In fact, few seem to know that, unlike the Chernobyl RBMK reactors, all CANDU reactors have strongly positive coolant void reactivity under all normal and off-normal operating conditions.
It's instructive to note that AECL returned to the NRC in 2006 with an advanced CANDU reactor design called ACR-700. They specifically asked the NRC staff to confirm that their new design, which used light water instead of heavy water in the coolant channels, reduced the channel spacing, and used slightly enriched uranium instead of natural uranium, had indeed achieved negative coolant void reactivity.

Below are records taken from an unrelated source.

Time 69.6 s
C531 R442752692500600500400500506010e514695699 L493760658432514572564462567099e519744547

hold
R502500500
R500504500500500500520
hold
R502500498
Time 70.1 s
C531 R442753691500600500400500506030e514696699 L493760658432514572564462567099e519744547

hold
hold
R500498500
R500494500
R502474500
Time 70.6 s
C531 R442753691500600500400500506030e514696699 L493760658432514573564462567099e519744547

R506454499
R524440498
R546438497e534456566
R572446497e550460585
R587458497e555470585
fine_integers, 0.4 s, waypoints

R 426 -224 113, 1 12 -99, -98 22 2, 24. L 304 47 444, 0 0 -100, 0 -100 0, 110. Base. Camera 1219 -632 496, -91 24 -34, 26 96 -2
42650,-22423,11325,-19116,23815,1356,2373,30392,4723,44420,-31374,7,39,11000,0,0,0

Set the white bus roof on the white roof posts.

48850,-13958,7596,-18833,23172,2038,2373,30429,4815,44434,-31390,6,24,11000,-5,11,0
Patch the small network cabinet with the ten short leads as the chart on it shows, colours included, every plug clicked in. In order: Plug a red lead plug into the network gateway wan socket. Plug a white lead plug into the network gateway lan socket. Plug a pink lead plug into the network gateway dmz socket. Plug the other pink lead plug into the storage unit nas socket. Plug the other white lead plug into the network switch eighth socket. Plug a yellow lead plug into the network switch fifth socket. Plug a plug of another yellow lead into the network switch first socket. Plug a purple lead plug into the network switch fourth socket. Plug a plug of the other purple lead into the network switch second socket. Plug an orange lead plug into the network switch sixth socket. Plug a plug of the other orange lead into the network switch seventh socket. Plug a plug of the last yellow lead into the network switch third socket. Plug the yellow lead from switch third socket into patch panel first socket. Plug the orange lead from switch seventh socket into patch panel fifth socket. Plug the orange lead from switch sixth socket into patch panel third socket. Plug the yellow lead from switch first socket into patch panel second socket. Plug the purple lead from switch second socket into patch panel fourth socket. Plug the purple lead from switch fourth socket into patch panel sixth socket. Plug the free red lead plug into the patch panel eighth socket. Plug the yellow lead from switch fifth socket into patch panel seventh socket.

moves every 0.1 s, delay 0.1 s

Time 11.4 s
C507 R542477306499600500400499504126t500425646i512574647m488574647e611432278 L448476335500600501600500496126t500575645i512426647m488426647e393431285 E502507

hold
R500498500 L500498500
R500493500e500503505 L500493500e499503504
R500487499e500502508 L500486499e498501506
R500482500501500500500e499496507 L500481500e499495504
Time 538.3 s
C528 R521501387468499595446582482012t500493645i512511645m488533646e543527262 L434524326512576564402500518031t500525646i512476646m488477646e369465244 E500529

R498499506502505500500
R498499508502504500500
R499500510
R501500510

With code modeling help from my long standing friend and collaborator Professor Tom Downar and his devoted graduate students, I took the lead in performing the staff's independent confirmatory calculations of ACR-700 coolant void reactivity. To everyone's surprise, our results were extremely non-confirmatory.
Our calculations revealed a major error on the part of AECL, concluding that coolant void reactivity could in fact be strongly positive throughout the initial seconds-long "checkerboard voiding" phase of unscrammed coolant header break events. I described this in Chapter 8 of the NRC ACR-700 Pre-Application Safety Assessment Report (available in the NRC online archives).
Given that high-density spent fuel storage pools generally contain many core inventories of cesium and strontium and are located outside containment, it is clear to me that such events have far larger potential consequences than any conceivable reactor events.
Bottom Line: Until the NRC finally does the right thing, we should be very, very concerned.
2.
Question 2 from NRC Form 833: Describe why the issue should be processed as a GI. Please provide your input on the following: The issue can have its risk or safety significance adequately determined or estimated; issue may affect public health, safety, common defense and security, or environment; issue applies to two or more plants; issue is not being addressed by other regulatory processes; issue will likely result in actions by licensees; or issues may result in new or revised regulation, policy, or guidance.
The issue can have its risk and safety significance adequately estimated using information included and referenced in the description link provided above. Note that the NRC has appropriate analytical tools (e.g., PARCS-TRACE) for modeling the dynamics of PWR spent fuel pool criticality excursions with positive void reactivity.
3.
Question 3 from NRC Form 833: Identify source(s) of information or references for the proposed GI (self, NRC process, research, other).
Self. Related references are included in the description link provided above.